Drupal RDFme Plugin

The Data Endpoint feature of RDFme allows to maintain all Drupal data and any other external sources indexed in a local triple store. In addition, the Data Endpoint allows to access all this data via a generic SPARQL endpoint as well as to create and manage custom services based on SPARQL or SPARQLScript.

In comparison to existing RDF and SPARQL modules, the main difference of RDFme is a totally different approach to user interface and interaction with metadata. In RDFme, we put mostly impact on moving between different configurations, loading and unloading data many times over with a variety of mappings. As a follow up of that, we also added some features for customization of data indexing policies and APIs to automatically setup data sources and services (for example using module installation script).

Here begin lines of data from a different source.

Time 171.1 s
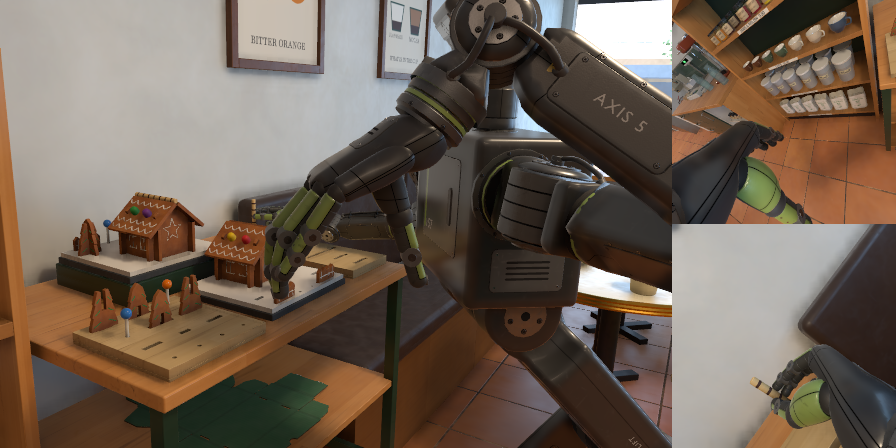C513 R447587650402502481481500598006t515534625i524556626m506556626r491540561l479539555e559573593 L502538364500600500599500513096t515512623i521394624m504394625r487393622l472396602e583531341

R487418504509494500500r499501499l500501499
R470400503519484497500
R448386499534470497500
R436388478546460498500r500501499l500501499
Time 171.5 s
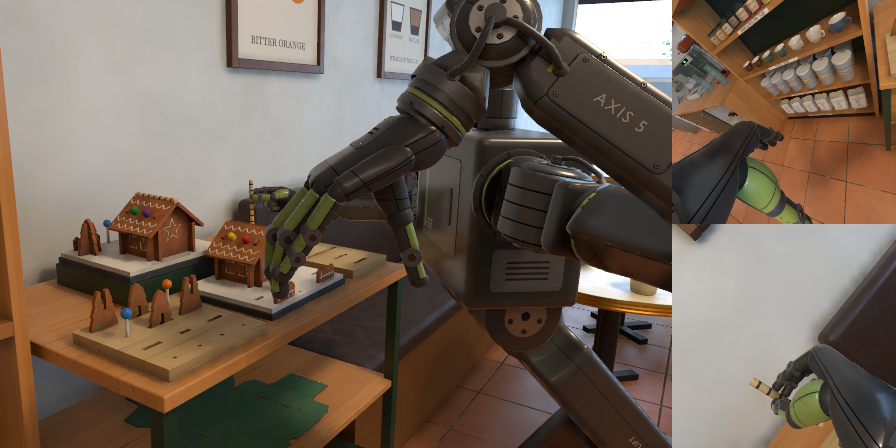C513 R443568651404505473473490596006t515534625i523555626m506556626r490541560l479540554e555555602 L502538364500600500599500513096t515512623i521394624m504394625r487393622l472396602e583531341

For an example how to use RDFme APIs, including Data Endpoint API, please see our Gi2MO IdeaStream module. It demos how to automatically setup mappings, datasets and services using a Drupal installation script.

List of main features:

  1. [Datasets] RDFme allows to index any sort of RDF data in the local ARC2 store. There are variety of configurations that give different options for updating datasets over time.
  2. [Services] The indexed dataset can be queried using a generic SPARQL endpoint or they can be accessed as REST services defined using SPARQL or SPARQLScript.
  3. [Endpoint Options] The access to entire data endpoint can be limited using standard Drupal permissions system. The indexing of datasets can be handled in Drupal cron cycles. In addition, the generic endpoint can be fully turned off.

Setting up datasets:

Datasets can be any RDF serialized data, e.g. exports of RDF using RDFme, RDF/XML files, remote endpoints accessible with a HTTP protocol etc. RDFme allows to handle every source individually and index it in the triple store under separate graphs. Every dataset can be individually updated or fully reindexed.

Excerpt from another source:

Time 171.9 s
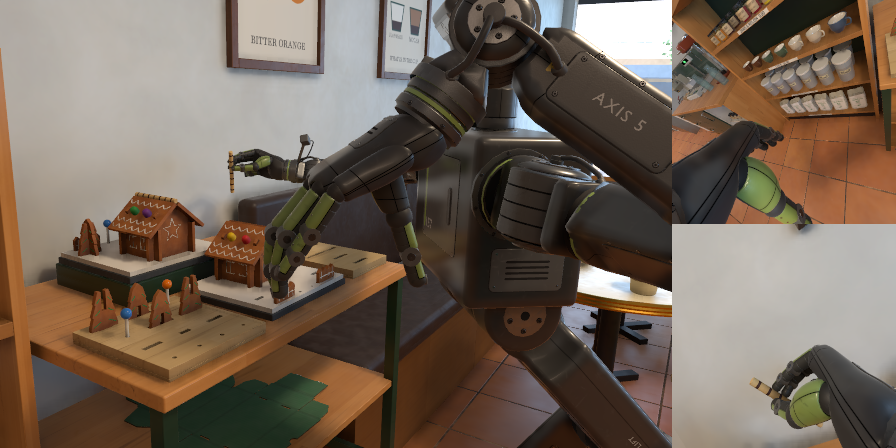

In addition, to RDFme allows to define indexing strategies for the datasets:

  • normal – every index cycle the entire graph is deleted and data is reindex from scratch
  • local – uses the internal API of the local RDFme installation. The local Drupal data is indexed based on the RDFme mappings. During index cycles only the data that has changed in Drupal is added to the index (the dataset graph is not wiped).
  • RDFme – similar as local but uses RDFme REST API to connect with remote Drupal instances that have RDFme installed.
  • file – indexing of remote RDF files. In every index cycle RDFme will check if the file has modified and update the graph in triple store only if changes have been detected.

Datasets setup screen (click to enlarge).

Managing services:

The RDFme Services are an easy interface to save and share the indexed datasets with users within the limitations set by the administrator. Each service is a SPARQL query or a SPARQLScrpt that allows functionalities similar to SQL stored procedured (conditional statements, loops, variables etc.). Each service can be individually managed and disabled/enabled on demand.

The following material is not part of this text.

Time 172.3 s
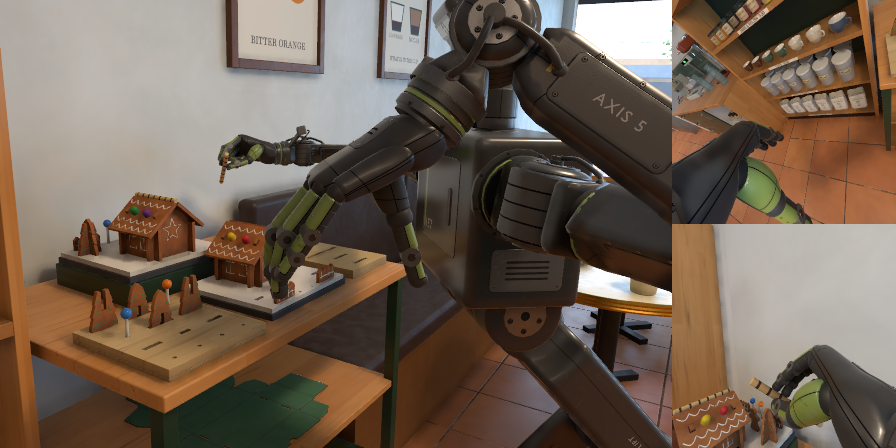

To help the administrators in writing the service script we integrated simple code highlighting using WYSIWYG module and CodeMirror plugin. In order to use this feature, your Durpal installation needs to have a “SPARQL” input format defined. If the WYSIWYG module is available and its CodeMirror plugin has been installed properly, RDFme will attempt to create the input format automatically during it’s installation. You can get all the needed files in the RDFme bundle distribution.

Services setup screen (click to enlarge).

Additional Data Endpoint options:

The option panel of Data Endpoint allows to configure the following aspect of the module:

  • generic endpoint – the generic endpoint is a regular SPARQL web service that enables to query all datasets together with any constructs of the SPARQL language. In the options screen it is possible to complete disable this feature (for example for security reasons).
  • cron indexing – by default the datasets are indexed when being added for the first time. If you want to ensure that they are always up to date you should use the regular Drupal CRON script (cron.php). In the options screen you can enable or disable indexing of dataset in the cron cycles of Drupal.

In addition, the access to the generic SPARQL endpoint can be configured using regular Drupal permissions system.

Data Endpoint options screen (click to enlarge).